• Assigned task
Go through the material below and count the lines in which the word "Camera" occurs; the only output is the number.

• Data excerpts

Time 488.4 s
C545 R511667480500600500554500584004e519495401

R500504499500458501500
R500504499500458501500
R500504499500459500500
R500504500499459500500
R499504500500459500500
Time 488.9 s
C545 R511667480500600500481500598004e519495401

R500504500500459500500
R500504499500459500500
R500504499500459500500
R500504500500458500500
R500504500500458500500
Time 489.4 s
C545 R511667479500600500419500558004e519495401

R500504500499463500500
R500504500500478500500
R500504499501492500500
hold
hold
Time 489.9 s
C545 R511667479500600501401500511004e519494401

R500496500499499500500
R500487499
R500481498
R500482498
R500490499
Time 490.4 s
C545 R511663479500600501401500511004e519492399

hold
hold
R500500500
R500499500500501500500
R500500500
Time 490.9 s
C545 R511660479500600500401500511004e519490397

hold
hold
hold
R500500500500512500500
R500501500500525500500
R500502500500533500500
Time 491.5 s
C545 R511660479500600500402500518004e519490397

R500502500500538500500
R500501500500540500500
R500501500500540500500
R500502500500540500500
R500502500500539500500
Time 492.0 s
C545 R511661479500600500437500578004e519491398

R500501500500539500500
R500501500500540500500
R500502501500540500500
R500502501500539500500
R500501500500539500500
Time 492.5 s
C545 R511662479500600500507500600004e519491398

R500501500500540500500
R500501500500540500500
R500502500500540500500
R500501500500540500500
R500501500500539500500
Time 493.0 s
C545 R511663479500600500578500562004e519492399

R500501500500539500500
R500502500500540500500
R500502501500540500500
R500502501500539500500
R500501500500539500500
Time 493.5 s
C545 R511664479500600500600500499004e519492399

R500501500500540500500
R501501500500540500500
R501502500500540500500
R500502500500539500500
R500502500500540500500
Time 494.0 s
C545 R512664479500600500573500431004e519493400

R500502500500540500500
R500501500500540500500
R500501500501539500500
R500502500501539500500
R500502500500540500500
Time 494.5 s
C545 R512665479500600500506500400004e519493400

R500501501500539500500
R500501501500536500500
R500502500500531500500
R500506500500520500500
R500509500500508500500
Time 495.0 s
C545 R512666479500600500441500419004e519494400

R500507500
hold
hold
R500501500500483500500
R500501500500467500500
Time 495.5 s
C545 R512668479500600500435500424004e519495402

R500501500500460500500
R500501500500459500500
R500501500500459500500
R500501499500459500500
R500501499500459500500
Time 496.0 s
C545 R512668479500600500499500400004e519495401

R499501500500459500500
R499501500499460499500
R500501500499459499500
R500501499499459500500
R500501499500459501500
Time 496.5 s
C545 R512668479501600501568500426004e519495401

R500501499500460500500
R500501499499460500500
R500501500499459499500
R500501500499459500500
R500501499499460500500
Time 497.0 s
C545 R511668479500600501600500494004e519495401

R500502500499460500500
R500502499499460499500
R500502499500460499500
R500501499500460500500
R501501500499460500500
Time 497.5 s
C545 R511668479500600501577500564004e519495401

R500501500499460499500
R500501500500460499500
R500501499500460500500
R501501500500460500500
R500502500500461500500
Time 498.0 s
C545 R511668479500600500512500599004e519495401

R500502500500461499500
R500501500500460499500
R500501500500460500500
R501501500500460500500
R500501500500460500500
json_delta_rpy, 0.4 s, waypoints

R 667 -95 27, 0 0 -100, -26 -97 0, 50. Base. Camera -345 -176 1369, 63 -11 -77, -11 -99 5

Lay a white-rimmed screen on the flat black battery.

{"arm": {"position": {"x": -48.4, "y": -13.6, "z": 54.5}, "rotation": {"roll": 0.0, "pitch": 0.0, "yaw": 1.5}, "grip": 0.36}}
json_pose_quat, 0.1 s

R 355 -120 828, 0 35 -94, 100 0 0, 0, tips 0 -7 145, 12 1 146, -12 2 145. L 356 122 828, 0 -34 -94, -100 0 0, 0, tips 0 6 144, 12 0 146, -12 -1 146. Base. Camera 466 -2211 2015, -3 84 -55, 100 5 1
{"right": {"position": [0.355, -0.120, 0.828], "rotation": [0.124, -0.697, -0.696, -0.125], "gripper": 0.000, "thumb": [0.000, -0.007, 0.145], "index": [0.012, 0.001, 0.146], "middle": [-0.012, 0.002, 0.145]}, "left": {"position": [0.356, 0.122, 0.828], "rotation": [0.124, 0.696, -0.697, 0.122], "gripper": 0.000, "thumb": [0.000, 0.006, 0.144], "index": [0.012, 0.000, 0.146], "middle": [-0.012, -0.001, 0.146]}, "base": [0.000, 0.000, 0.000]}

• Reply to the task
2